L’agence française anticorruption apporte par ailleurs des précisions quant aux contours des politiques de cadeaux et d’invitations qui doivent être intégrées au code de conduite. Le guide rappelle par ailleurs que les EPS doivent se reporter au guide pratique sur la maîtrise du risque d’atteinte à la probité en matière de cadeaux et invitations applicables aux agents publics édité par lui aussi par l’agence française anticorruption en date de septembre 2022.
2. Implications pratiques
Ce nouveau guide de l’agence française anticorruption a vocation à fournir aux directeurs d’EPS des outils qui permettent de structurer et de formaliser la mise en œuvre d’un dispositif anticorruption efficace. Le guide fait, par ailleurs, état de solutions concrètes à destination des équipes opérationnelles leur permettant ainsi de gérer les risques auxquelles elles sont exposées au quotidien.

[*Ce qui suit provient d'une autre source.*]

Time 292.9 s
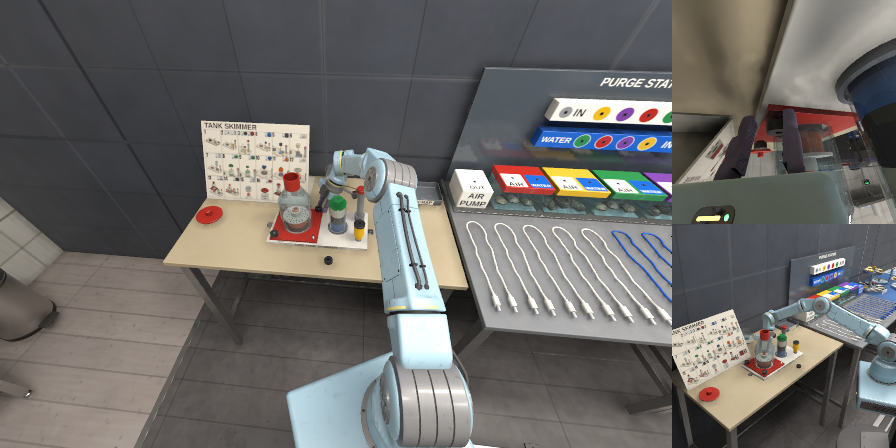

Il apparaît nécessaire pour les EPS de mobiliser des ressources humaines et financières afin d’aboutir à la mise en place d’un dispositif anticorruption mature devant être évolutif au gré des cycles d’évaluation et d’amélioration continue. Les établissements de taille modeste pourraient rencontrer des difficultés à mobiliser ces ressources. Dans cette situation, il est recommandé de s’appuyer sur le principe de priorisation des risques, largement développé au sein de ce nouveau guide.
Le document est une ressource précieuse pour améliorer la transparence et l’éthique au sein des EPS qui combine théorie et pratique dans la perspective de faciliter l’adoption de dispositifs robustes anticorruption.